Contented, they ambled down to the lake.


Night had fallen and he'd finished up his simple meal. Rambling down to the shore to rinse off his hands, Ellison caught the wispy scent of smoke on the light wind. Sniffing, he scanned the edges of the lake and spotted the tiny flicker of a campfire, far across on the other side. He tilted his head, but even with his hearing, he could only pick up the distant sound of laughter.

Sounded like they were having a good time, whoever they were.

Shrugging a little, he strolled along the shoreline, idly kicking at the odd stone and listening to the sounds of the night.

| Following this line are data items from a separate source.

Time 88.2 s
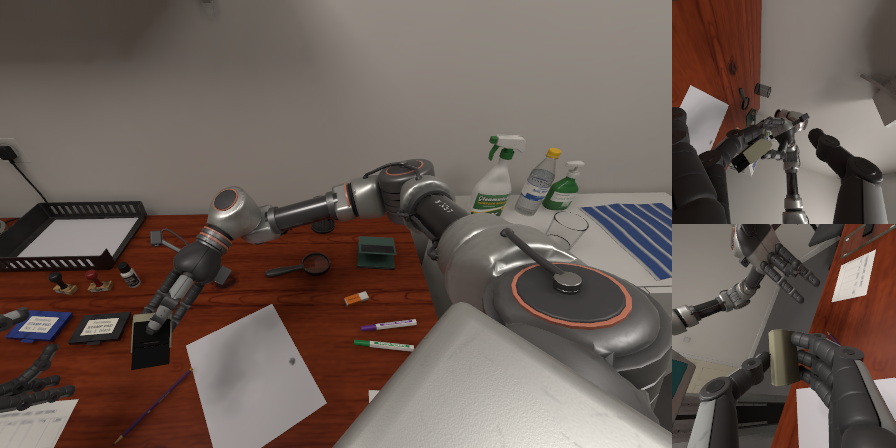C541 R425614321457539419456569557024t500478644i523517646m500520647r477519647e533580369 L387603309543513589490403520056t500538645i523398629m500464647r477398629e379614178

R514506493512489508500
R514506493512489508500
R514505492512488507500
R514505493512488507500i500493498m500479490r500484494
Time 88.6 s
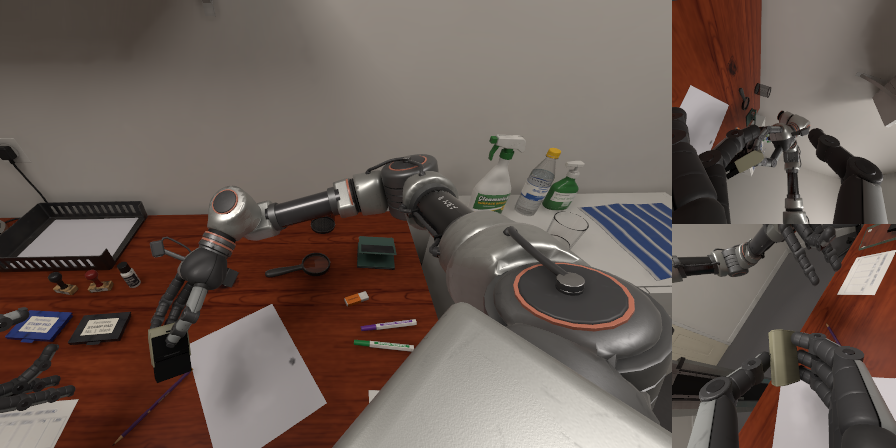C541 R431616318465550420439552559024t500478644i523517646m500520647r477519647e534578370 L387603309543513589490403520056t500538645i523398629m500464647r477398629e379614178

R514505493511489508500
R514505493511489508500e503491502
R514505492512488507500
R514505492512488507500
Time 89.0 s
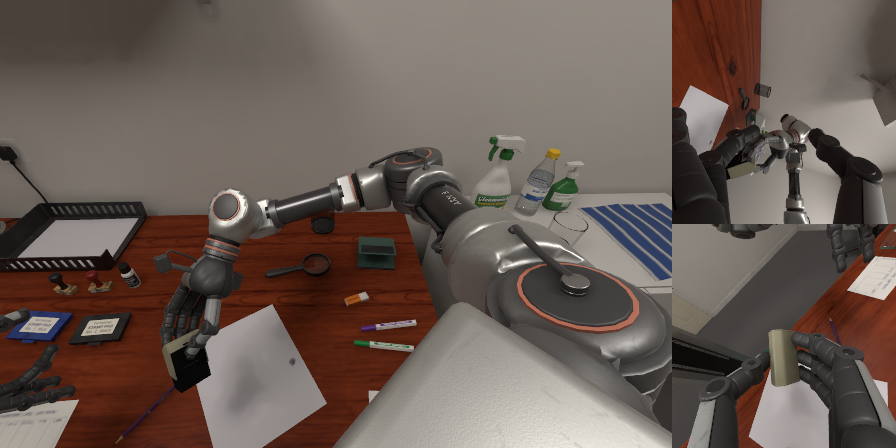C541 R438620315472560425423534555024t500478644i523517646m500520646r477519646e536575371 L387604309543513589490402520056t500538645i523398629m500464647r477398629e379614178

The gentle lap of the water up against the rocky shore. The soft whisper of the wind through the pines. Rustling, small creatures back in the forest behind him. The hoot of a hunting owl and the crackling of his campfire.

It was peaceful, idyllic really. No responsibilities. No bad guys to be tracked and confronted. No bullets to dodge. No one in his face, studying him intently as if he was something alien and quite remarkable, a mystery to be solved.

Nope, this was great. Perfect. Just what he'd wanted.

Again, he heard the distant sound of bubbling laughter, echoing over the silent waters of the vast lake.

And wondered what Sandburg was doing that night.


"Simon, you have got to be kidding!" Blair roared in laughter.

"Well, it was just too good to pass up, you know?" Banks replied, half defensively, half in merriment. He'd just been recounting one of his more famous pranks while at university, as they'd been sharing experiences of their undergraduate years. Ripping off the rival football team's mascot, an amazingly docile and aging tiger, and substituting a pig, was an achievement that still made him smile with satisfaction.

Blair was in a particularly good mood. Hell, he was alive and not dying from Ebola, for a start. And the relief of that, once it had had time to sink in, was positively intoxicating. And, he'd managed to catch the first fish, much to Simon's disgust, so he didn't have to worry about cooking for the next few days. Not that he wouldn't do his share, but it was amusing to watch Simon pout a little in regret for his hasty bet.

Blair had his own tales to tell, and as the evening deepened into night, they found themselves comfortable in each other's presence, actually having a very good time.


It had been three days of self-enforced isolation, and Jim found that it wasn't all that he'd hoped it to be. Oh sure, it had been quiet, and relaxing…and had gone well past being dull as dust.

It hadn't helped to continually hear peals of laughter from across the lake, and he'd begun to wish he hadn't been quite so quick or smug about letting Simon and Blair head back to the city. He found himself missing their company more than he'd thought he would.

Irritated with himself, he went for a walk in the forest to use up some of his energy and wear off some of his restlessness. As he walked, he found himself remembering their faces, their delight in having found and surprised him by wanting to be with him. And he felt churlish, all of a sudden. How many men had friends who'd track them down, just because they wanted his company? He hadn't ever expected anyone to do that…hadn't thought anyone liked being around him that much. He knew he could be curt and more than a little prickly to be around for long periods of time. Hell, until this past couple of years, he'd been pretty much a complete loner. Oh sure, he was always surrounded by other people in the military, but because of that reality, he'd learned to be even more private, more jealous of his thoughts, more guarded with his emotions.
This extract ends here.